La loi relative au droit d’auteur et aux droits voisins dans la société de l’information

La loi du 1er Août 2006 relative au droit d’auteur et aux droits voisins dans la société de l’information assure notamment la transposition de la directive 2001/29/CE du 22 mai 2001.

Cette loi vise à créer le cadre juridique favorable au développement de nouvelles offres en ligne diversifiées. La protection juridique des mesures techniques mises en place par les ayants droit pour gérer l’exploitation sécurisée de leurs œuvres doit permettre le basculement des catalogues, pour créer des modèles économiques différenciés, tout en prenant en compte les attentes légitimes du consommateur.

L’exception pour copie privée est garantie. Elle permet de réaliser, en fonction du type de support, pour son usage personnel ou celui de ses proches, un nombre raisonnable de copies des œuvres auxquelles on a accédé légalement. Elle se distingue du partage illicite, qui dépasse le cercle de famille pour s’adresser à tous les internautes.

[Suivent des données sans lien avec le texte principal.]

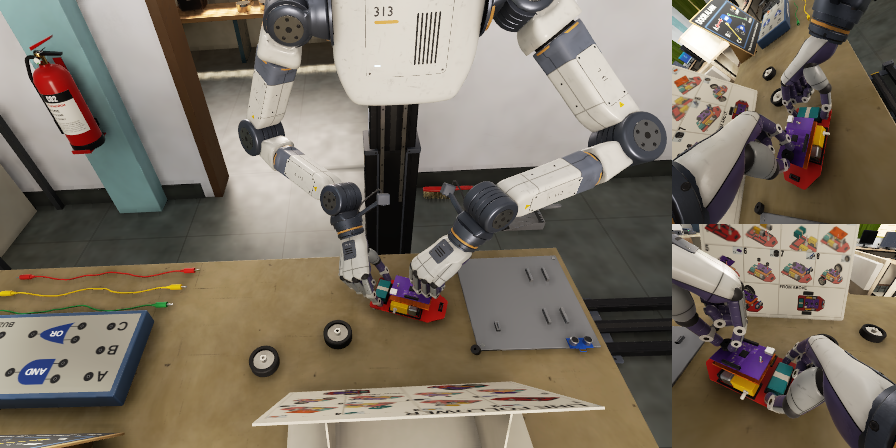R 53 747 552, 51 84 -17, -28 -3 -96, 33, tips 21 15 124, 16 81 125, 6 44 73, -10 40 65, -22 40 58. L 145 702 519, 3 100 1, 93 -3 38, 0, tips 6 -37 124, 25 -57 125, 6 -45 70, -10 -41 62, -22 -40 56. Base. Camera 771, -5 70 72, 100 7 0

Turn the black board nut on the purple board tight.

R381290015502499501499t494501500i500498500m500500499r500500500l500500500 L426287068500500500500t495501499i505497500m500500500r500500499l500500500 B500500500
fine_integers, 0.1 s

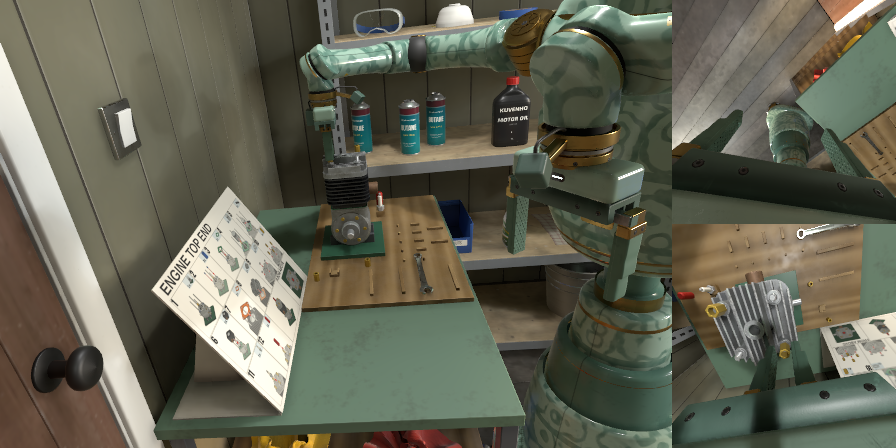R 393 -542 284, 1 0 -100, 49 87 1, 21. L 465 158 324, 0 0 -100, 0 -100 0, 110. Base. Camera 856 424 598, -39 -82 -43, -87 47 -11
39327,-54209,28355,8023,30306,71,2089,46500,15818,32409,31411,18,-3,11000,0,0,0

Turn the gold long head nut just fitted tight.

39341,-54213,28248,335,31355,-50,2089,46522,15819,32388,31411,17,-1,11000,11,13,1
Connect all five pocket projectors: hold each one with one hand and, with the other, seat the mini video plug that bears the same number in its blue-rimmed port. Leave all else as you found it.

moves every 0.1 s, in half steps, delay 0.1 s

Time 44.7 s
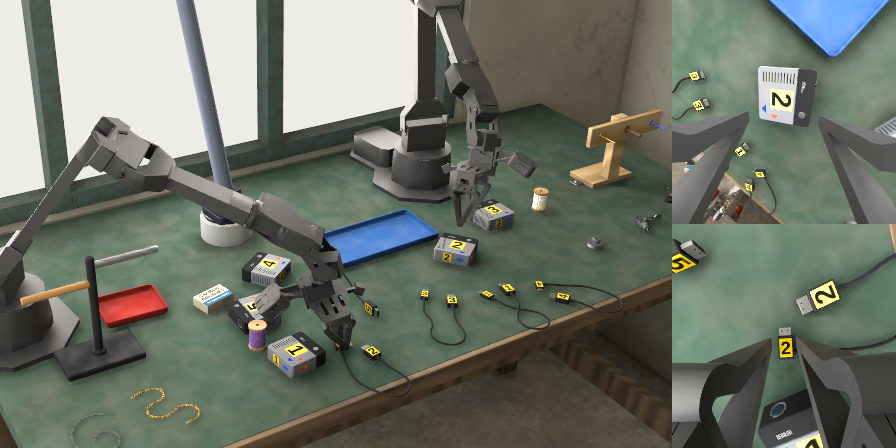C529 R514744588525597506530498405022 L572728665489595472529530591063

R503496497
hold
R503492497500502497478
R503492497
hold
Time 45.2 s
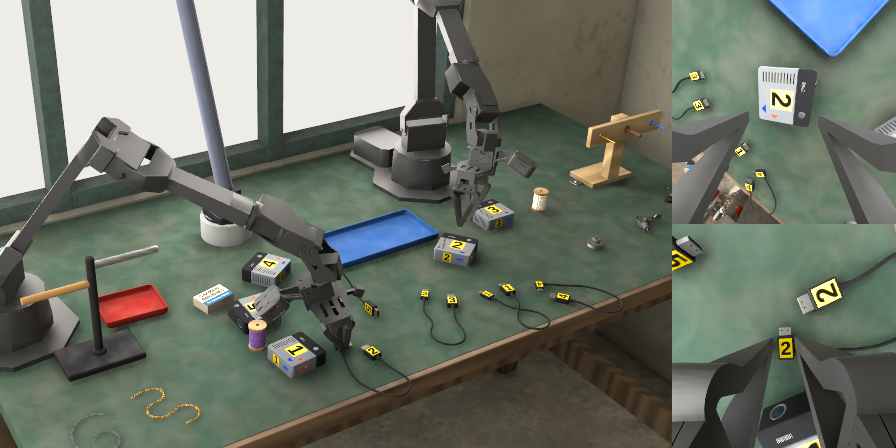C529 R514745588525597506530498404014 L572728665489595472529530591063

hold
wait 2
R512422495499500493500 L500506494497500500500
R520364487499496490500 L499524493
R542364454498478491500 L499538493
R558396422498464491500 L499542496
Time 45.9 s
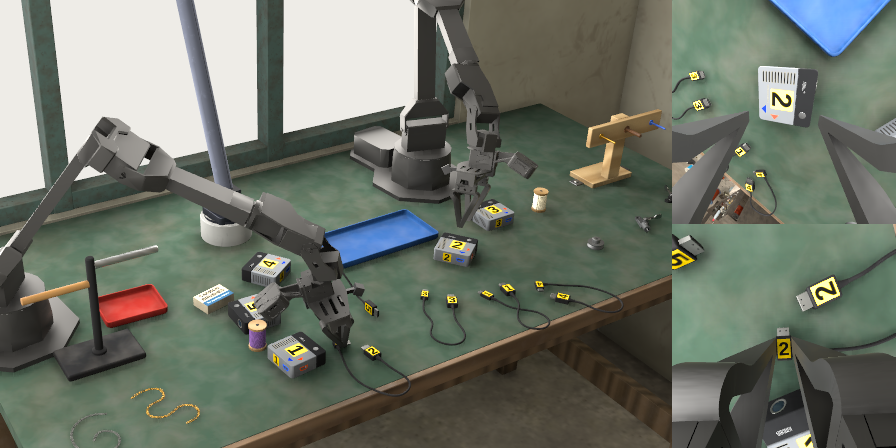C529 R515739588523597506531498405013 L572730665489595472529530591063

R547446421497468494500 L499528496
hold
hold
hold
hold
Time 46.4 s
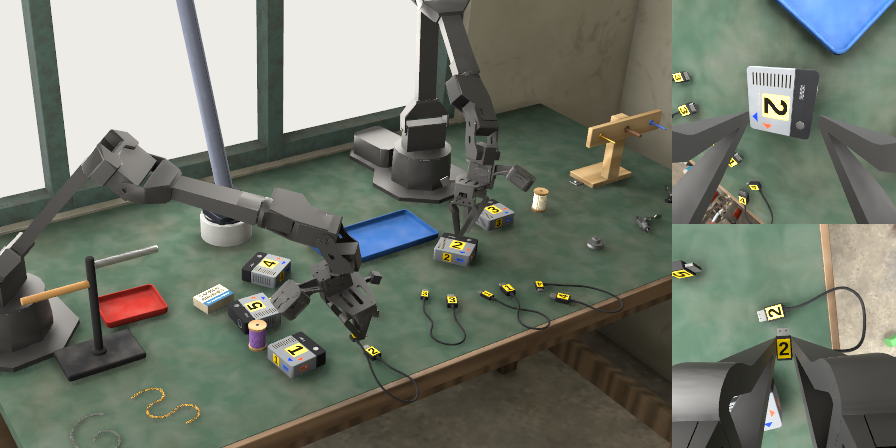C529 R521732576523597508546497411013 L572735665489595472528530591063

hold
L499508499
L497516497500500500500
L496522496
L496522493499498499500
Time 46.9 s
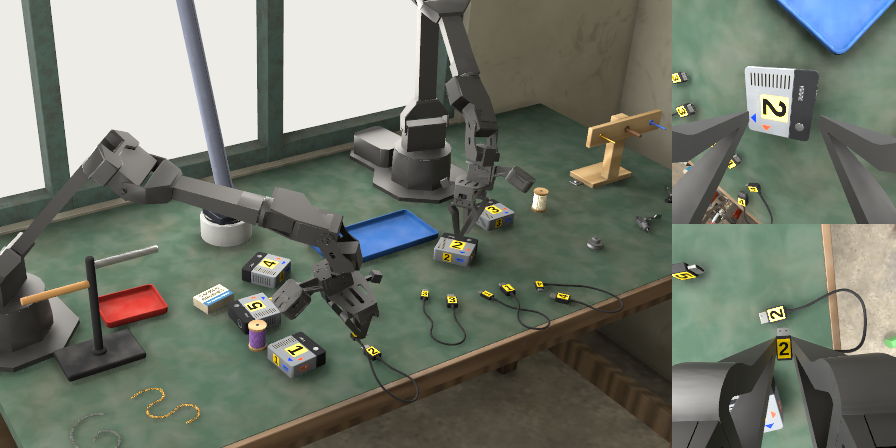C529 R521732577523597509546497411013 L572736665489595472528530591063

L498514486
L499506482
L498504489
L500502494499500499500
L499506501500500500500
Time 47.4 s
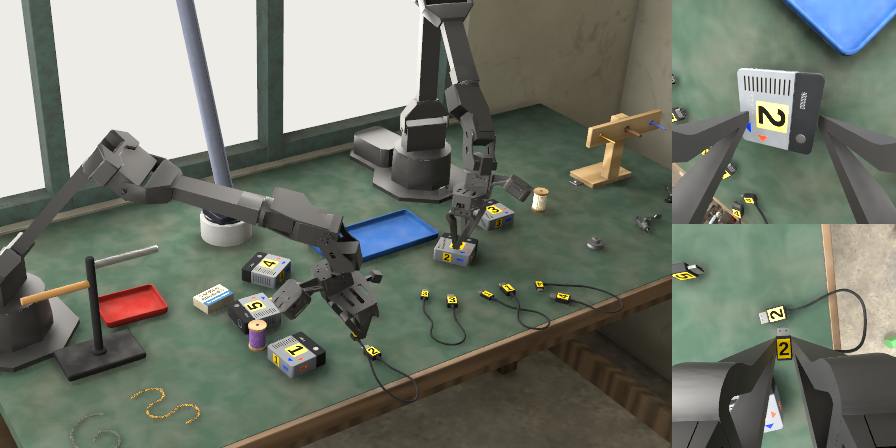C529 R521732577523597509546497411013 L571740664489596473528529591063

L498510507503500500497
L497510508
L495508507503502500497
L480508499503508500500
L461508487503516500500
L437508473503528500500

La loi affirme également le principe de l’interopérabilité, c’est-à-dire la liberté pour l’internaute de lire une œuvre acquise légalement sur le matériel de son choix. Le respect de ce principe favorisera en effet l’accès aux œuvres, ainsi que l’innovation et la pluralité des offres légales. Les fournisseurs de mesures techniques auront ainsi l’obligation de donner accès aux informations essentielles à l’interopérabilité, dans le respect du droit d’auteur.

Pour assurer le respect de l’exception pour copie privée et celui de l’interopérabilité, dans le respect du droit d’auteur et en tenant compte de l’évolution des techniques et des pratiques des internautes, la loi crée une autorité de régulation des mesures techniques. Cette autorité pourra notamment prononcer des injonctions sous astreinte ou des sanctions.

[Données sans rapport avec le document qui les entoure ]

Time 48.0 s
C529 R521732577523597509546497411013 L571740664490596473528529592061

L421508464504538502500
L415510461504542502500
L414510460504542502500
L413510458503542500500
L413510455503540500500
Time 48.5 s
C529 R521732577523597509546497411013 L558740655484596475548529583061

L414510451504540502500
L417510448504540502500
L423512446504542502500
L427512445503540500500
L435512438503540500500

Une offre de services plus sûre et mieux structurée

L’administration, les entreprises et les citoyens doivent pouvoir disposer d’une offre de produits et de services de sécurité informatique dont la qualité a pu être attestée. Dans ce cadre, le Cisi du 11 juillet 2006 a décidé de mettre en place un label attestant de la qualité de fournisseur de service de sécurité. Parallèlement, la politique de labellisation des produits de sécurité sera intensifiée par la création d’un label et par un soutien à la certification des logiciels libres. Le Cisi a aussi mis l’accent sur le renforcement de l’authentification pour les opérations susceptibles de permettre le vol d’identité, et mandaté la Direction du Développement des Médias pour lancer une concertation avec les acteurs, notamment les banques et les sites de e-commerce, visant à obtenir leur engagement à mettre en oeuvre les meilleures pratiques d’authentification d’ici à la fin 2007. Une campagne de communication sera lancée en mars 2007 pour mieux sensibiliser les citoyens à l’importance de l’identité numérique.

Des réseaux d’alerte

Afin de développer la sensibilisation et la formation de tous les utilisateurs à la sécurité informatique, l’Etat mettra en place d’ici fin 2007 un portail internet de la sécurité informatique permettant à chacun d’accéder à des informations pratiques pour se protéger. Il offrira en particulier gratuitement des modules de formation et un outil de "premier diagnostic" pour les ordinateurs. Par ailleurs, pour promouvoir la mise en commun des capacités de réaction aux incidents, en particulier dans les PME, l’Etat favorisera la création d’un réseau de veille et d’alerte informatique de proximité prenant appui sur les organismes volontaires.